Ce que je vérifierais en priorité sur l’avis 2026
Si je devais garder une méthode très courte, je ne regarderais que trois choses: le type de logement, le revenu fiscal de référence et la nature exacte de l’allègement déjà appliqué. C’est le trio qui évite le plus d’erreurs, notamment chez les retraités qui pensent ne rien pouvoir obtenir alors qu’un dégrèvement automatique existe encore.
Je vérifierais aussi un point souvent négligé: une exonération de taxe foncière n’efface pas forcément les taxes annexes, et certaines mesures locales ne jouent qu’après une délibération de la commune. Autrement dit, il faut lire le détail ligne par ligne, pas seulement le montant total. C’est moins rapide qu’un paiement en ligne, mais beaucoup plus rentable.

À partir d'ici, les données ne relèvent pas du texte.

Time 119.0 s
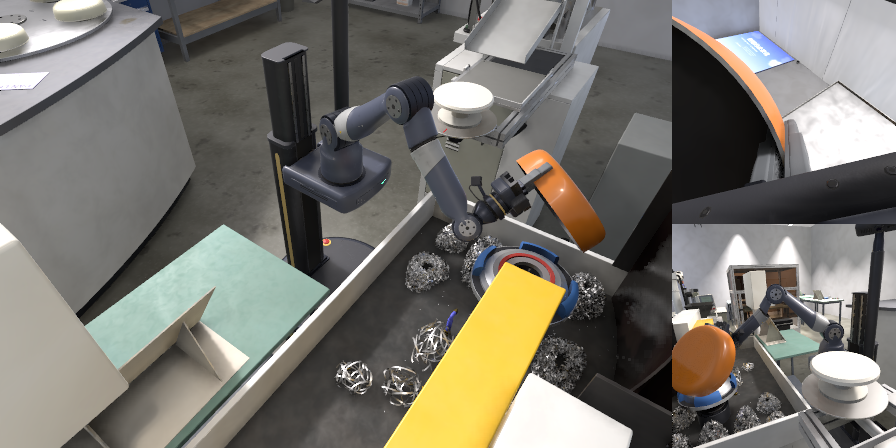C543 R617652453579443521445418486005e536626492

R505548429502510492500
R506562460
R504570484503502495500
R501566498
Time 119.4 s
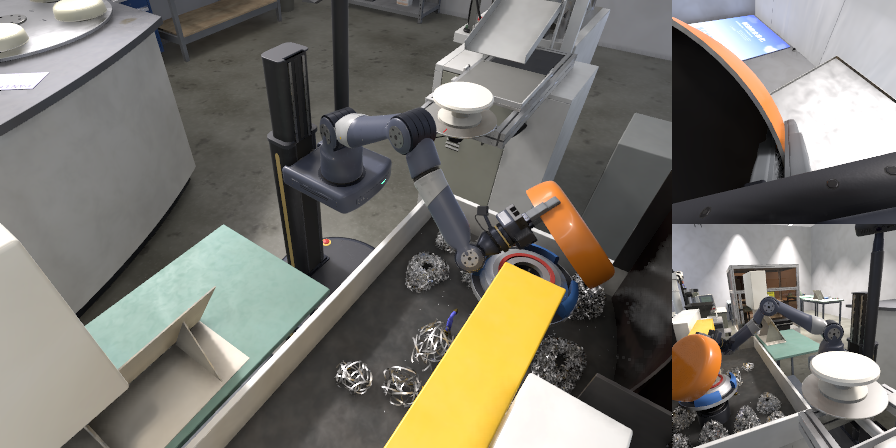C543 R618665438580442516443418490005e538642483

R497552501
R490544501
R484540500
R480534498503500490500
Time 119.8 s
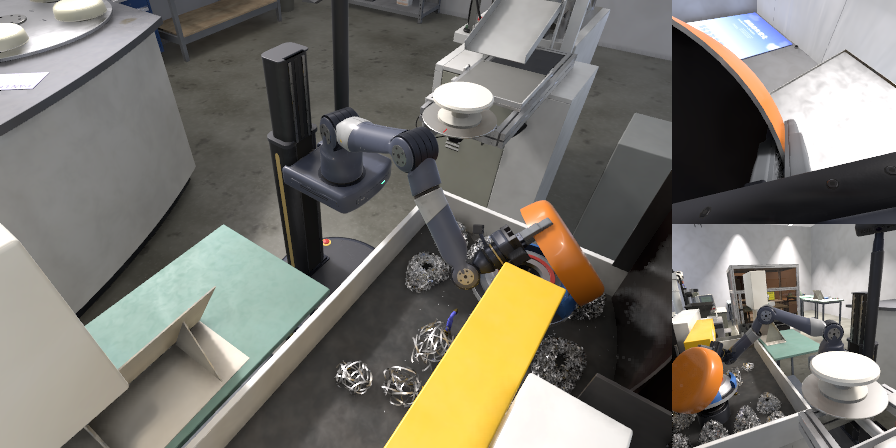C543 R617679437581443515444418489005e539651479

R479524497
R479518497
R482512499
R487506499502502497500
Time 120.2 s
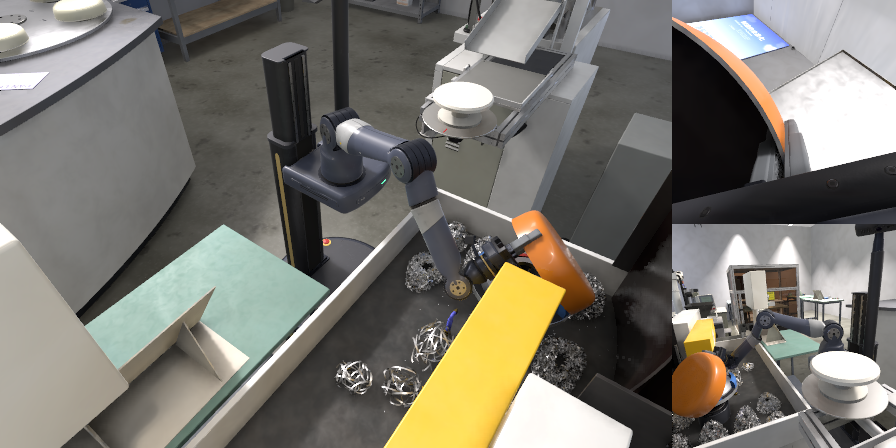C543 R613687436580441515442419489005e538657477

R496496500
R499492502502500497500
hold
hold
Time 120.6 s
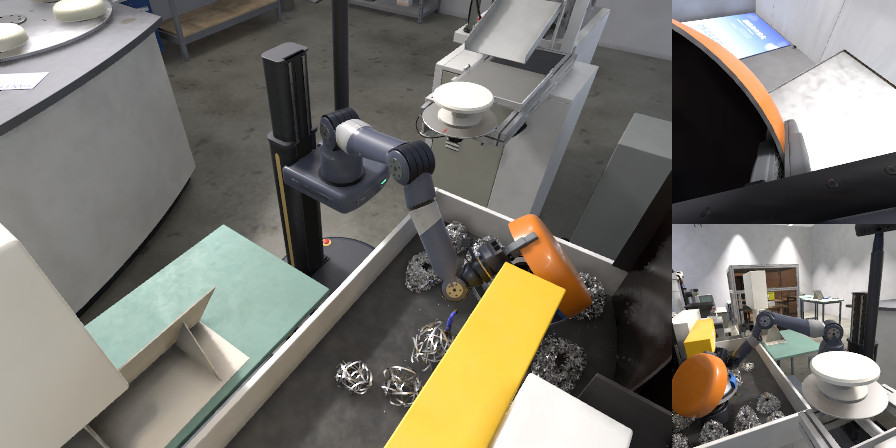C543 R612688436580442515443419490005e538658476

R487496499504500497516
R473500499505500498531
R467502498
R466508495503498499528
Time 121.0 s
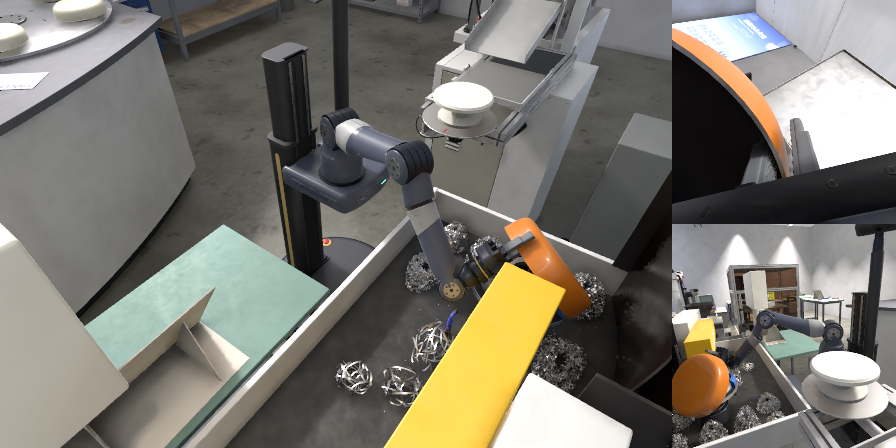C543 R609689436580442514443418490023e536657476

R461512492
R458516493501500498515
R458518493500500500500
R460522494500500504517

Au fond, la bonne approche en 2026 consiste à ne pas confondre les règles nationales, les aides liées à l’âge ou au handicap, et les dispositifs locaux. Une fois cette distinction faite, l’exonération ou l’allègement devient plus lisible, et il est beaucoup plus simple de savoir s’il faut agir, demander, ou simplement attendre que l’administration applique le bon régime. Si le paiement reste difficile malgré tout, un échéancier ne supprime pas l’impôt, mais il peut vous laisser le temps de faire corriger le dossier sans ajouter de tension inutile.